Opinión | COLABORACIÓN

Pesadilla en la cocina

Hasta la instauración del régimen independentista catalán, un currito castellanoparlante era consciente de que no corría riesgo de ser detenido por la brigada de estupefacientes si trabajaba en un restaurante cuyo reclamo publicitario fuese «pruebe nuestra irresistible coca « o su especialidad los porros gratinats. Hoy, en las cocinas catalanas, llamar arroz al arròs, aceituna a la oliva y espinacas a espinacs es causa de despido fulminante por «no parla català», como desgraciadamente ha experimentado en sus carnes Manuel Escribano, un cocinero cordobés a quien diecisiete años llenando el buche del politiqueo barcelonés no le han servido para conservar su trabajo. Por lo visto, para cocinar en Cataluña ya no se exige el carnet de manipulador de alimentos; basta con el de la Academia de la Lengua catalana.

Esto de jugar con las cosas de comer y el pan de los hijos se está convirtiendo por aquellos lares en práctica habitual, y hasta a un clarinetista de la Banda Municipal de Barcelona lo han mandado a freír espárragos por no soplar el instrumento en catalán. Parece que el nuevo alcalde de la Ciudad Condal alterna sus gustos musicales entre Gaby, Fofó y Miliki ( « si toco el clarinete, ¡teré-teré-terete! «) y Antonio Molina («cocinero, cocinero, aprovecha la ocasión, que el futuro es muy oscuro»). Ahora que tenemos a los chefs televisivos hasta en la sopa, llama la atención su silencio y que les importe un pimiento el despido discriminatorio de un compañero, máxime cuando, si de lenguaje hablamos, a su mayor exponente - Ferra Adrià - no hay quien le entienda una palabra. Tampoco han montado ningún pollo los representantes sindicales, y eso que tienen mucho que agradecer a un gremio que cuece con tanto esmero el marisco.

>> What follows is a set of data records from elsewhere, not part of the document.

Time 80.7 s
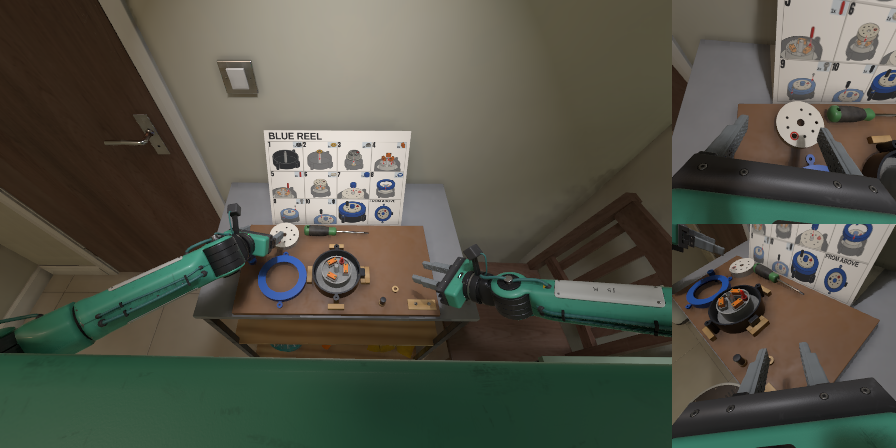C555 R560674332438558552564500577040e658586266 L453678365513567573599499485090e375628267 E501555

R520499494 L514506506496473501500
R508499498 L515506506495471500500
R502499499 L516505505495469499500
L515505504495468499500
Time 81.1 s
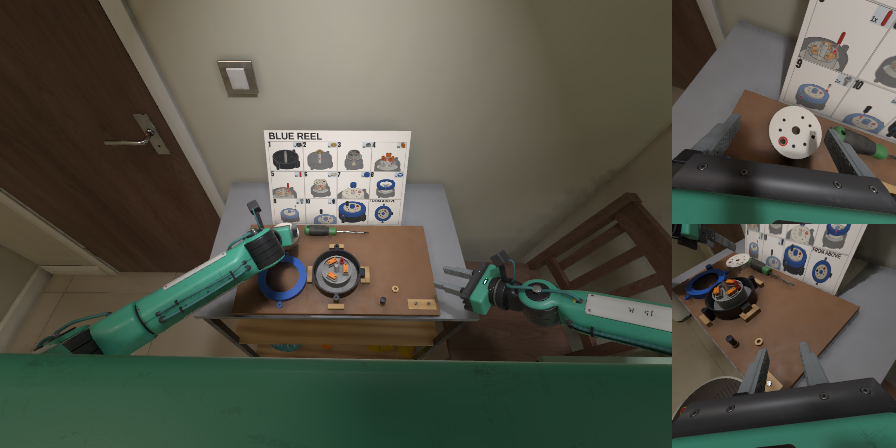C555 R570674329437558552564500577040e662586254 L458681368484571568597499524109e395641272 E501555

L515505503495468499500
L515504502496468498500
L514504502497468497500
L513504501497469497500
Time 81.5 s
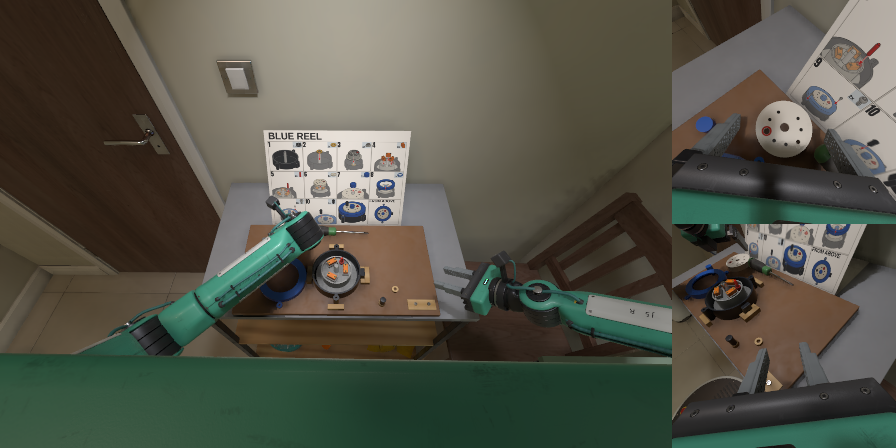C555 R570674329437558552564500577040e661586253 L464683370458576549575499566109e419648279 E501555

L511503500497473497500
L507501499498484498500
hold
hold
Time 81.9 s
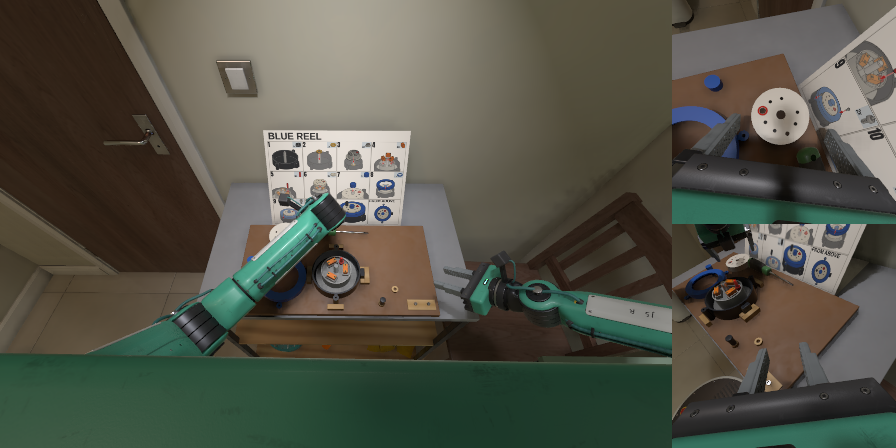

Temo que el odio a todo lo español pronto alcance la carta de los restaurantes, y el medio menú en la Diagonal sea obligatoriamente ensaladilla rusa -como guiño a las amistades de Puigdemont- y crema catalana. Sin duda que este dislate gastronómico empobrecerá la dieta de los catalanes, pero según Mireia Palafrugell Barberá -simpática portavoz de la asociación ampurdanesa contra la cocina invasora- a falta de pan buenas son tortas; lo que no sabe aún es que se las están dando en su cara y con la mano abierta. Más moderado, Andreu Puig i Puig -vicepresidente de la plataforma ilerdense para la defensa de la merluza autóctona- está ideando un lenguaje de signos para aludir, sin citar su procedencia, al cocido madrileño, la paella valenciana o el salmorejo cordobés, pero anda convaleciente por culpa de la orquitis que le produjo su empeño en pedir a todas horas huevos pasados por agua. Decía Julio Camba que «el inglés es un hombre que come por necesidad, mientras que el francés come por placer»; hoy pareciera que el catalán lo hace por ideología política.

Quienes realmente cortan el bacalao en España nos la están dado con queso, y sospecho que va a resultar difícil darle la vuelta a la tortilla. Sin ir más lejos, el próximo año las estrellas que premian a los mejores restaurantes las decidirá Oriol Junqueras; bien mirado, de michelines sabe un rato.